Imagine this set of monetizations additional to your current model:
- partial email auto responder
- exisiting sales upsells through auto responder
- one time offer after the initial sale
- additional high ticket upsell after the one time offer
- partial monetization through callcenter
- existing customer monetization through callcenter

These are just some of the ways you can pull additional $$ through your back end. You gotta start thinking more creatively, but yeah sometimes your business just sucks which is no big deal either... just move on and use whatever you learned and build a better product
 
Blackman, here's a couple tips.

- You don't have to be a good writer (grammar, spelling) to profit from your content. You do have to provide value to your readers. That's it, simple.

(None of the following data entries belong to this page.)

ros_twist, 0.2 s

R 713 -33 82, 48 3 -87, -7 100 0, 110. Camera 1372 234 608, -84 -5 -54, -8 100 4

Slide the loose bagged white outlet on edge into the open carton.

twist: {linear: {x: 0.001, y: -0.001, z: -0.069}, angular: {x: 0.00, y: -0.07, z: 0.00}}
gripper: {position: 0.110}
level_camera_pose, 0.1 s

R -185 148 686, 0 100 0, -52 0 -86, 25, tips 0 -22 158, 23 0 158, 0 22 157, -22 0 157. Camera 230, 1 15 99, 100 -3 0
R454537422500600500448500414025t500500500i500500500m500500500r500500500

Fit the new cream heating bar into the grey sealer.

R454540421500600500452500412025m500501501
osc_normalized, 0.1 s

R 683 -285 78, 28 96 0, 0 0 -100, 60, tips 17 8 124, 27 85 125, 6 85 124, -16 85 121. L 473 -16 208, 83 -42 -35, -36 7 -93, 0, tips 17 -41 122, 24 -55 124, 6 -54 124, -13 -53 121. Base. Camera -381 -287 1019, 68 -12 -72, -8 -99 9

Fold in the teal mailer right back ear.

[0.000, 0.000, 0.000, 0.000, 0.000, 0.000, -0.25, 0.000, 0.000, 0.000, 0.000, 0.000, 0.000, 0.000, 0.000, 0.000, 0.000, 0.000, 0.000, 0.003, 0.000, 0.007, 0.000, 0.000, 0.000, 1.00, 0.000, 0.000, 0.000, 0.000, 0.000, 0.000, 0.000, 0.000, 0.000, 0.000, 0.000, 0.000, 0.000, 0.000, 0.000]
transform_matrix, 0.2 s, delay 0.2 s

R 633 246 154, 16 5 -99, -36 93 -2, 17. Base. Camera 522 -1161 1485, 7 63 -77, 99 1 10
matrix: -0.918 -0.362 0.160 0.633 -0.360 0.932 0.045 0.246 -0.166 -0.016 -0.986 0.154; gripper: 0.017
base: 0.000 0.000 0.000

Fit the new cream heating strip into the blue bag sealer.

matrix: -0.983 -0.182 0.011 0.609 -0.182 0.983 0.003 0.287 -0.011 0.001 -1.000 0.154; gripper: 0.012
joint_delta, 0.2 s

I'm a terrible writer in my opinion but some of my most profitable sites in the past years were sites I contributed to myself, and did so regularly. Content is still super easy to make money with. The problem is everyone wants to pay for shit content and parrot what everyone else has already written offering no value/new value.


- Your PPC to offer value is a flawed way of thinking. You're failing to take into account the LTV of the customer. How do you think web hosting companies pay out such high amounts to affiliates for customers only paying $5/month. It sounds to me like you've never actually completed competitors registrations, and learned about how they profit on their path or backend. I thought by now this was common knowledge, basic stuff, no?

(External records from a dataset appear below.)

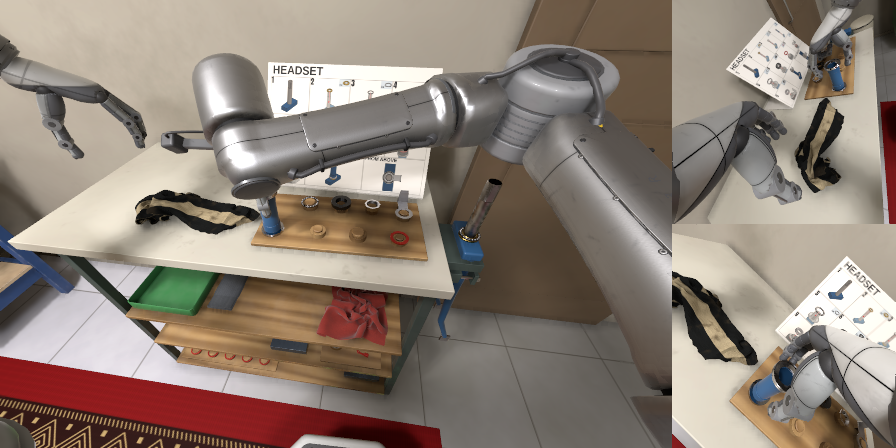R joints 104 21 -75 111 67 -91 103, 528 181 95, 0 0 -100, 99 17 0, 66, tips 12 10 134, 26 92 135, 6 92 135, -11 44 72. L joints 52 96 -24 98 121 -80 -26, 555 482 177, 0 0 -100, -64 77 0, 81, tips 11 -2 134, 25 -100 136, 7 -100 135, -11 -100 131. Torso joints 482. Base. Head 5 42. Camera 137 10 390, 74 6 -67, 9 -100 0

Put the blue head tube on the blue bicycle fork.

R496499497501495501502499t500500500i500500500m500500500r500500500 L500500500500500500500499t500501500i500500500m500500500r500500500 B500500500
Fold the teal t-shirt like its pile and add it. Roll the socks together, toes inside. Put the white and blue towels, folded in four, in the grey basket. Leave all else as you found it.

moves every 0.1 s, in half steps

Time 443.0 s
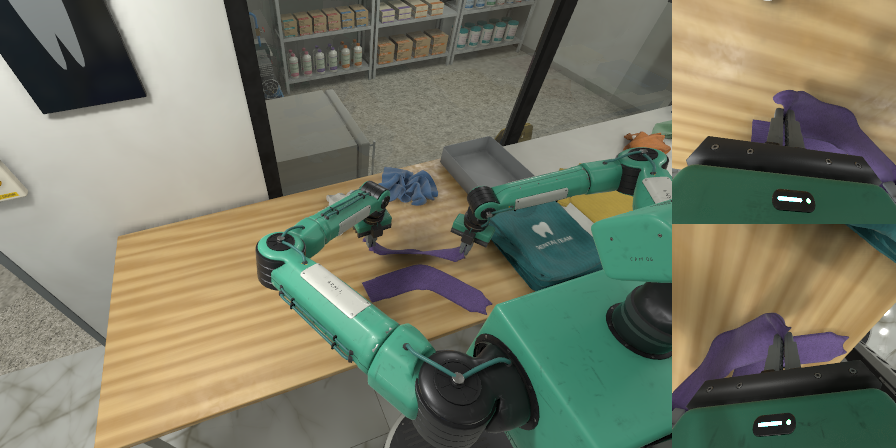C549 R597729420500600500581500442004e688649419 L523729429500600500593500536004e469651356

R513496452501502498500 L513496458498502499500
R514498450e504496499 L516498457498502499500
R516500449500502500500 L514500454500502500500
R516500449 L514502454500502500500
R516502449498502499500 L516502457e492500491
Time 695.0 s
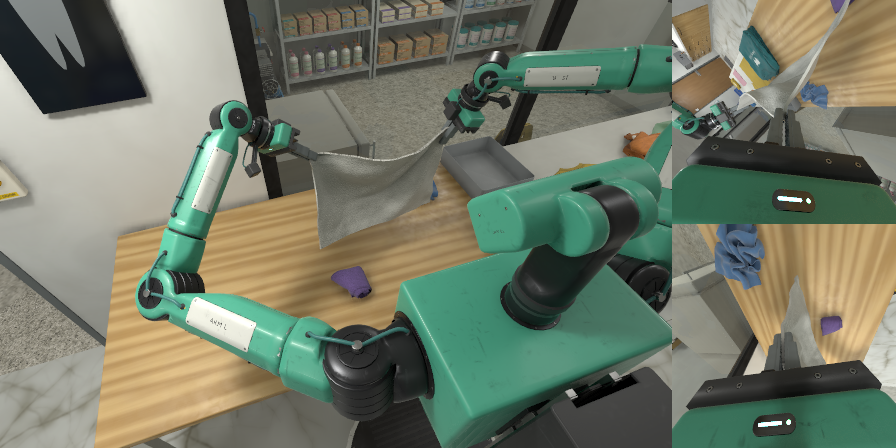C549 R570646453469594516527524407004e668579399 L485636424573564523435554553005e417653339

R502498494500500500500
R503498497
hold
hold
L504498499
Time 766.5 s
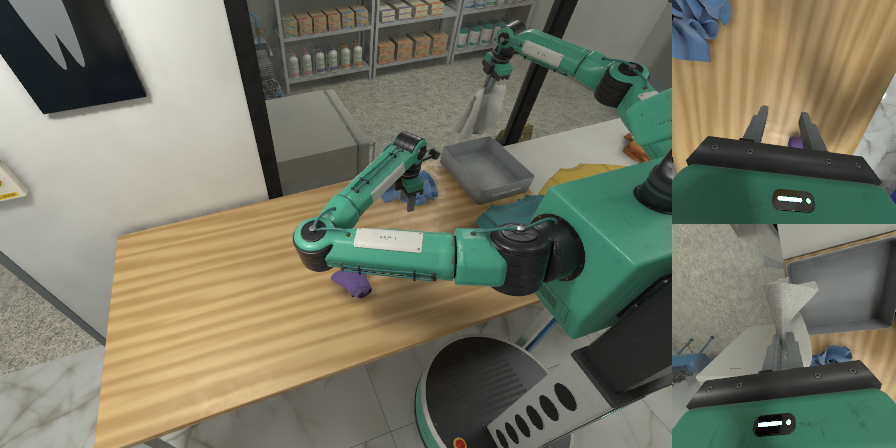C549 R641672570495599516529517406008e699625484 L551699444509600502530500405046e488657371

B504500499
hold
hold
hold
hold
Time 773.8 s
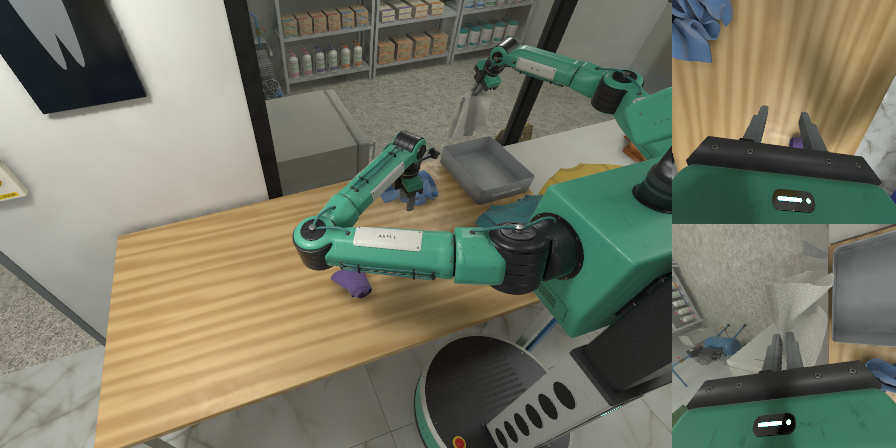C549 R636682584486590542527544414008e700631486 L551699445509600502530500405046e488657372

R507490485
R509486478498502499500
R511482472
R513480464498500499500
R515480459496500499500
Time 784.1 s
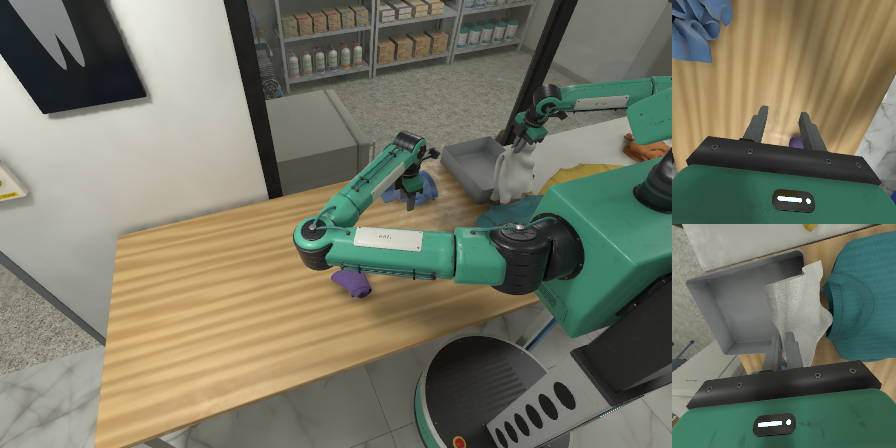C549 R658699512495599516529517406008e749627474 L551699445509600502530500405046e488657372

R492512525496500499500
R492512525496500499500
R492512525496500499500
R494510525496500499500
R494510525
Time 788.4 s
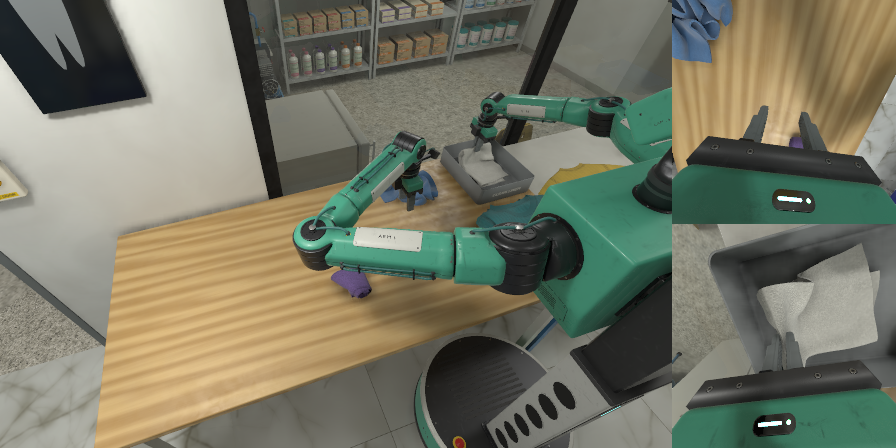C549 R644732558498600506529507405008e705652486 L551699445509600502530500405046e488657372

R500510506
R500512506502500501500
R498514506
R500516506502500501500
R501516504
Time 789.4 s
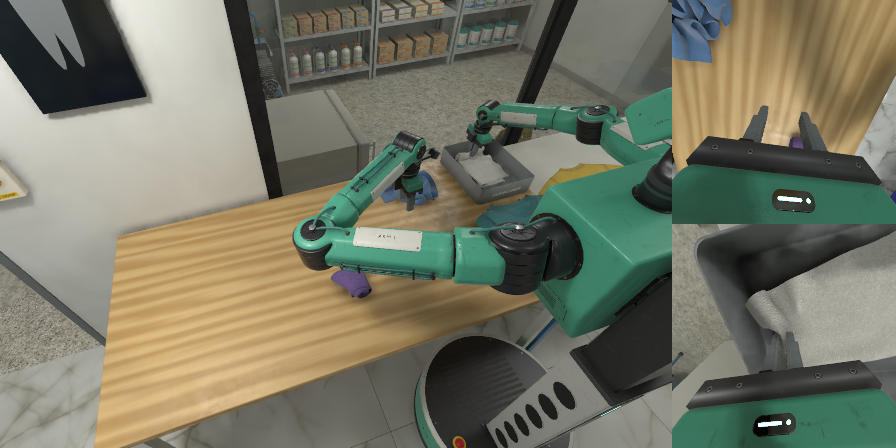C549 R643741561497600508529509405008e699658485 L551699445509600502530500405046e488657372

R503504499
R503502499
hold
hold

EDIT: Jose was faster to reply, and gave you some hand holding...
 
Clearly someone is optimizing their offer and sales page so that it is profitable at $1/click, otherwise the bidding wouldn't be at $1/click.

Except that a lot of big companies run negative just to keep others out and the clueless media people - of which there for sure are fewer now - also factor in things like 'exposure' and 'eyeballs'. For big companies, they could very well be considering the branding effect of Google Adwords. Besides, even if someone is able to make a small profit, this could be due to economics of scale. A small profit which only makes sense if you have huge volume.

I am not saying this is the case and I don't really do ppc, but it seems to me like Adwords is tough for the small advertiser.
 
I've stayed away from Adwords for a long time, as I heard too many horror stories about them banning genuine advertisers...

Adwords did ban us back in October 2013, but we appealed it and it's been smooth sailing since.

Also our Adwords campaigns are slightly more profitable per customer than Bing.

What other people are saying about the LTV of the customer are on the money. I have an entire upsell chain I setup, an auto responder, a call center, etc to squeeze every dollar I can from my customer.

Or you can just listen Rusvik's conspiracy theory to make yourself feel better. By his own admission Rusvik doesn't do PPC, and thus doesn't know his head from his ass. When someone says "I don't really do PPC" it makes they tried it and failed. They're not people who you should take advice from.

Even if the top bid placement are taken up by unprofitable campaigns, you don't need to make top bids to earn a ton converting clicks. None of my CPC bids are top bids, and I am getting a ton of traffic. Plus I've been crushing it with display as well.